CAPSUREFIX
Report
- Report Number
- 2649622-2012-14482
- Event Type
- Malfunction
- Date Received
- October 15, 2012
- Date of Event
- August 10, 2012
- Manufacturer
- MEDTRONIC PUERTO RICO, INC.
- Product Code
- DTB
- PMA / PMN Number
- P930039/S2
- Product Problem
- Yes
- Report Source
- Manufacturer report
- Reporter Location
- MI, US
- Reporter Occupation
- PHYSICIAN
Narratives
THE INFORMATION SUBMITTED REFLECTS ALL RELEVANT DATA RECEIVED. IF ADDITIONAL RELEVANT INFORMATION IS RECEIVED, A SUPPLEMENTAL REPORT WILL BE SUBMITTED. EVALUATION SUMMARY: (B)(4).
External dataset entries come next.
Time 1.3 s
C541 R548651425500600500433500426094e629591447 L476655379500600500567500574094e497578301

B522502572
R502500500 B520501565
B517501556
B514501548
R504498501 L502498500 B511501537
THE FULL LEAD WAS RETURNED AND ANALYZED. THE DISTAL CONDUCTOR WAS DISTORTED, AND THE CONNECTOR PIN WAS BENT. BLOOD WAS FOUND IN/ON THE HELIX/LOBE MECHANISM AND THE HELIX WAS DISENGAGED FROM THE HELICAL CHANNEL. THE LEAD APPEARED TO BE DAMAGED AT IMPLANT. THE ANALYST NOTED THAT THE LEAD WAS RECEIVED WITH THE HELIX FULLY RETRACTED. THE HELIX HAD BEEN OVER-RETRACTED, WHICH MOST LIKELY CONTRIBUTED TO THE HELIX ISSUE. WHEN THE HELIX WAS RETRACTED DURING THE PROCEDURE, THE IS-1 CONNECTOR PIN WAS TURNED AND EXCESSIVE NUMBER OF TIMES, RESULTING IN DISTORTION OF THE DISTAL CONDUCTOR WITHIN THE CONNECTOR.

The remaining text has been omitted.